Circuit Breaker Pattern

Circuit breakers prevent cascading failures by stopping calls to a service that is consistently failing. The circuit has three states: closed (normal operation, calls pass through), open (service is known to be failing, calls are immediately rejected without attempting execution), and half-open (after a cooldown period, a single test call is allowed through to check if the service has recovered).

When a tool fails more than a configurable threshold number of times within a time window, the circuit opens. All subsequent calls to that tool immediately return an error message like "This service is temporarily unavailable. The system will automatically retry in 60 seconds." After the cooldown period, the circuit enters half-open state and allows one call through. If it succeeds, the circuit closes and normal operation resumes. If it fails, the circuit opens again.

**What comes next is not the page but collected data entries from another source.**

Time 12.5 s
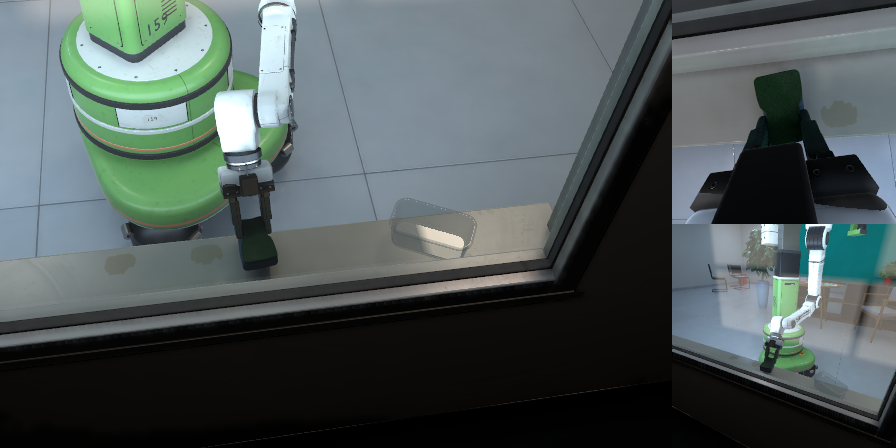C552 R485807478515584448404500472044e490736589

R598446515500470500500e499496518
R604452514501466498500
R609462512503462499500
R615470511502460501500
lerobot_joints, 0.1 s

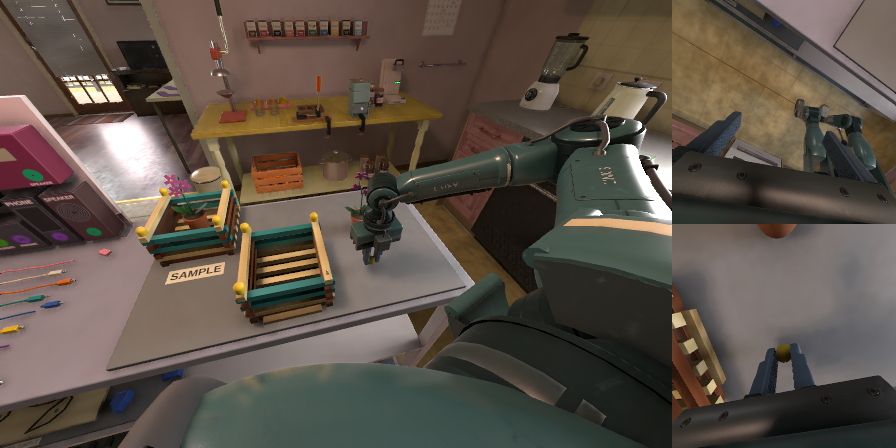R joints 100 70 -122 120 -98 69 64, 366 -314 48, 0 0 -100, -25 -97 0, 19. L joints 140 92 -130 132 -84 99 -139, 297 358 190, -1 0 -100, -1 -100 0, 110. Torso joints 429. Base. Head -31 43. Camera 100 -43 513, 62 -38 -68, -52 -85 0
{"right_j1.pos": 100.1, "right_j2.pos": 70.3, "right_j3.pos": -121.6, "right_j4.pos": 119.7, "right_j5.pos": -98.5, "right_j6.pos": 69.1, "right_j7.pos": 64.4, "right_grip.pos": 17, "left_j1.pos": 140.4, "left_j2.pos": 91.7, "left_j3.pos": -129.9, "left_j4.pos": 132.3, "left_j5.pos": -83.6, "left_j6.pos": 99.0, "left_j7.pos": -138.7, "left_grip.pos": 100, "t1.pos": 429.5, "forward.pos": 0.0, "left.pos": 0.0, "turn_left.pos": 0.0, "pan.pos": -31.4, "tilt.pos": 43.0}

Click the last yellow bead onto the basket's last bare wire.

Circuit breakers are especially important for agent systems where a failing tool can cause the model to retry repeatedly, consuming tokens and time without making progress. Without a circuit breaker, a model might make 20 calls to a failing API, each timing out after 30 seconds, wasting 10 minutes and significant API costs before giving up.

Graceful Degradation

Graceful degradation ensures the agent provides value even when some tools are unavailable. Rather than failing entirely when a tool is down, the agent should fall back to alternative approaches: using cached data instead of live data, using a different tool that provides similar functionality, generating a response from model training data with an explicit accuracy disclaimer, or informing the user about what information is available and what could not be retrieved.

Fallback hierarchies define the degradation path for each tool. A primary data source might fall back to a secondary data source, then to cached data, then to model knowledge with a caveat. Each fallback level should be explicitly configured, not left to the model to improvise, because model-improvised fallbacks can produce confidently stated but inaccurate information.

Partial results are often more valuable than no results. If a multi-tool task successfully completes 4 out of 5 tool calls, the agent should present the information it has and clearly indicate what is missing: "I was able to retrieve your order history and shipping status, but the payment system is temporarily unavailable so I cannot show the payment details. Would you like me to try again or continue with the information I have?"